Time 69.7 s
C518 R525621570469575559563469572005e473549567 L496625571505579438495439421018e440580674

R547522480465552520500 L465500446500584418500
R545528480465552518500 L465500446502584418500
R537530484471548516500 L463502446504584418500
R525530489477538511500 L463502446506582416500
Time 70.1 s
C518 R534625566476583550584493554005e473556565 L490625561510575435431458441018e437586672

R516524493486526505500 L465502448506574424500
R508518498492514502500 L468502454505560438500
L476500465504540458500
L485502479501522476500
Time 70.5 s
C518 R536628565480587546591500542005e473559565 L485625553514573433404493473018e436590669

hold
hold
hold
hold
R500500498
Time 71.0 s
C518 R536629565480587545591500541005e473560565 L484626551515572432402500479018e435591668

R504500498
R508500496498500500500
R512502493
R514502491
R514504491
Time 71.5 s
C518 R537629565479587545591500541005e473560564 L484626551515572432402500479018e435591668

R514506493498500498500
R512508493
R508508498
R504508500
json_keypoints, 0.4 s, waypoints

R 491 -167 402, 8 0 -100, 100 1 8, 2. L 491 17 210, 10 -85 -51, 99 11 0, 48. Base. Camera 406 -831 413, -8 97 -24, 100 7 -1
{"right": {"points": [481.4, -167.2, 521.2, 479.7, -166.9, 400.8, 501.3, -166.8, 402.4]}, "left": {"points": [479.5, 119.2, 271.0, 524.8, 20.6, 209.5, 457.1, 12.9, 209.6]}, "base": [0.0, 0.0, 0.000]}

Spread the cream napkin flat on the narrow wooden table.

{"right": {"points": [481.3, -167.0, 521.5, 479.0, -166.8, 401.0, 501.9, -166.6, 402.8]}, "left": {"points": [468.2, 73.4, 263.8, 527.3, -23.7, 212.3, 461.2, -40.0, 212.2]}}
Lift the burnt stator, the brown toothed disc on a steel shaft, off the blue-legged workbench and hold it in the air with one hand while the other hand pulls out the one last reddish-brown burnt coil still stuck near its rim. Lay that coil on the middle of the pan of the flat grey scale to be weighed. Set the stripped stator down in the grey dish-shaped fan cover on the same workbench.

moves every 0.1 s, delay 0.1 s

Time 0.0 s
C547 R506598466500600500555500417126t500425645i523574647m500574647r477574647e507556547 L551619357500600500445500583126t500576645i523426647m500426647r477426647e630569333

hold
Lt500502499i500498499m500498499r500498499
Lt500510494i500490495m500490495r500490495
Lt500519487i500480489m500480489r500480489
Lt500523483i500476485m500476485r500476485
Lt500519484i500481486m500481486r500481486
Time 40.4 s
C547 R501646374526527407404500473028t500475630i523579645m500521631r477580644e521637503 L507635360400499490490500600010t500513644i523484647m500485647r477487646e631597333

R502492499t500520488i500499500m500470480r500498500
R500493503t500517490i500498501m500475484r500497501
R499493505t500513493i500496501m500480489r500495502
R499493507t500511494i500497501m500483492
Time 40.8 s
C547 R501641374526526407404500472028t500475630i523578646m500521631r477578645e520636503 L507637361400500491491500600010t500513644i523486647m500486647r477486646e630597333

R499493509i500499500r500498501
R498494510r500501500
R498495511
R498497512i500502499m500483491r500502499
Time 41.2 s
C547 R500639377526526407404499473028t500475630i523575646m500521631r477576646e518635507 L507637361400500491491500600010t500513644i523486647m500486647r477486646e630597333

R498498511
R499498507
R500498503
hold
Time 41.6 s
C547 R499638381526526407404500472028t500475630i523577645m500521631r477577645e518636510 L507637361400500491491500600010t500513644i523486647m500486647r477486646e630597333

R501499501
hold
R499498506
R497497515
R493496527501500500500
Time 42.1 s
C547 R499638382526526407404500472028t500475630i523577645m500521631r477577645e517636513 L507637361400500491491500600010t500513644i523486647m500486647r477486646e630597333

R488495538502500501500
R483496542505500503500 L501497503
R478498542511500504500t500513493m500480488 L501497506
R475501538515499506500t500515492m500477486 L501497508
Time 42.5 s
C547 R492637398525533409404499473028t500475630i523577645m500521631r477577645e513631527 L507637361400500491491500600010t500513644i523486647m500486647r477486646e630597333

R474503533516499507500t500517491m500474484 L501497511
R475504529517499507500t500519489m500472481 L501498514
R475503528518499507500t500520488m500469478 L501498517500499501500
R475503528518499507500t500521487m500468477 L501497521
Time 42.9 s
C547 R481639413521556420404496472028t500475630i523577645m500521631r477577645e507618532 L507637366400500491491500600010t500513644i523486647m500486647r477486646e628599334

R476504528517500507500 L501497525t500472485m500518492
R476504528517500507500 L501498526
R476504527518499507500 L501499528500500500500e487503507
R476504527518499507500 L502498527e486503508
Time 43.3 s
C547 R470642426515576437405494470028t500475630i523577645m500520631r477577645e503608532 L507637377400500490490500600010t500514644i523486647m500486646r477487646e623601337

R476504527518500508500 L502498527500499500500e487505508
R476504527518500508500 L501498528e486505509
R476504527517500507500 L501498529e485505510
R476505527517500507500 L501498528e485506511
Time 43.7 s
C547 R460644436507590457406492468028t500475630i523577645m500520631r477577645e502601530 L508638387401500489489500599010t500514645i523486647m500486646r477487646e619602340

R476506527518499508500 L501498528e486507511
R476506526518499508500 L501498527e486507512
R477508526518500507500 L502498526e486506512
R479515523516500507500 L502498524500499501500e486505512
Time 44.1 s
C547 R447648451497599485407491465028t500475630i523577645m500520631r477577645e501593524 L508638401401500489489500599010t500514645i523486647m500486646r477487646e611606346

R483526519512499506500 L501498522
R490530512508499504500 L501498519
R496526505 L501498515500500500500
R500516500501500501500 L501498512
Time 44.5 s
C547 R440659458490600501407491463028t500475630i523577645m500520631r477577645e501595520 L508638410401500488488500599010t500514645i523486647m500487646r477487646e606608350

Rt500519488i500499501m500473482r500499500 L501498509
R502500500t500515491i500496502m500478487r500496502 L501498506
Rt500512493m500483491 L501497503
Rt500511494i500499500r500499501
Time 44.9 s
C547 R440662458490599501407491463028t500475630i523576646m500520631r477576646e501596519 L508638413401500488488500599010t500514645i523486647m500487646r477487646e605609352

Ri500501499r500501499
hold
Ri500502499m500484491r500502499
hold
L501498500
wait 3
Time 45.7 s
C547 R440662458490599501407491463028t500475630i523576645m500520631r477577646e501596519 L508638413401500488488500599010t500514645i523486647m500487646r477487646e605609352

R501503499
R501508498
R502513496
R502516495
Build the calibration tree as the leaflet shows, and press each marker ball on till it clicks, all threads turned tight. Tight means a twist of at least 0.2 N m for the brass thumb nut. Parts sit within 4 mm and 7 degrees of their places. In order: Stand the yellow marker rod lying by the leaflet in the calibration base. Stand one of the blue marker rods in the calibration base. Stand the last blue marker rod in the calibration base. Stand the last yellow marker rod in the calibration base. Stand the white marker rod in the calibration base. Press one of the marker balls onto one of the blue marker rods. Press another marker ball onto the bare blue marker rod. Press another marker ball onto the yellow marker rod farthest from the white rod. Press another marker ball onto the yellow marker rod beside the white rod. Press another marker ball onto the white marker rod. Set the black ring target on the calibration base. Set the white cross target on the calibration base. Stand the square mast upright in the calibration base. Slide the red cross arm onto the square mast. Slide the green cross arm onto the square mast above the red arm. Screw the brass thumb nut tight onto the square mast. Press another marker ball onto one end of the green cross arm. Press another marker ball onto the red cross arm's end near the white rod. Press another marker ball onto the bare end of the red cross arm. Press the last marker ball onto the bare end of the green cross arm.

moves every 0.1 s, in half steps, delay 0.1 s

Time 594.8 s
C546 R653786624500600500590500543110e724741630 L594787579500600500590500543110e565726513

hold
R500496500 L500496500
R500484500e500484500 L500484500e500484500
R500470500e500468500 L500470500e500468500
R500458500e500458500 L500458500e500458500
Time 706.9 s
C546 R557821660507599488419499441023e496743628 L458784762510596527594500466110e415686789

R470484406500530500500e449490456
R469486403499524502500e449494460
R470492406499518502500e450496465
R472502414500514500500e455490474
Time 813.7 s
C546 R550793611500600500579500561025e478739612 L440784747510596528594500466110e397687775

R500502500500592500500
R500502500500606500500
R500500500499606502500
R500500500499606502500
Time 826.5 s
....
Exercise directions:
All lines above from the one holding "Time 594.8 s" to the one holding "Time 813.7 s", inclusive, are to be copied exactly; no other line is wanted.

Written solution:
Time 594.8 s
C546 R653786624500600500590500543110e724741630 L594787579500600500590500543110e565726513

hold
R500496500 L500496500
R500484500e500484500 L500484500e500484500
R500470500e500468500 L500470500e500468500
R500458500e500458500 L500458500e500458500
Time 706.9 s
C546 R557821660507599488419499441023e496743628 L458784762510596527594500466110e415686789

R470484406500530500500e449490456
R469486403499524502500e449494460
R470492406499518502500e450496465
R472502414500514500500e455490474
Time 813.7 s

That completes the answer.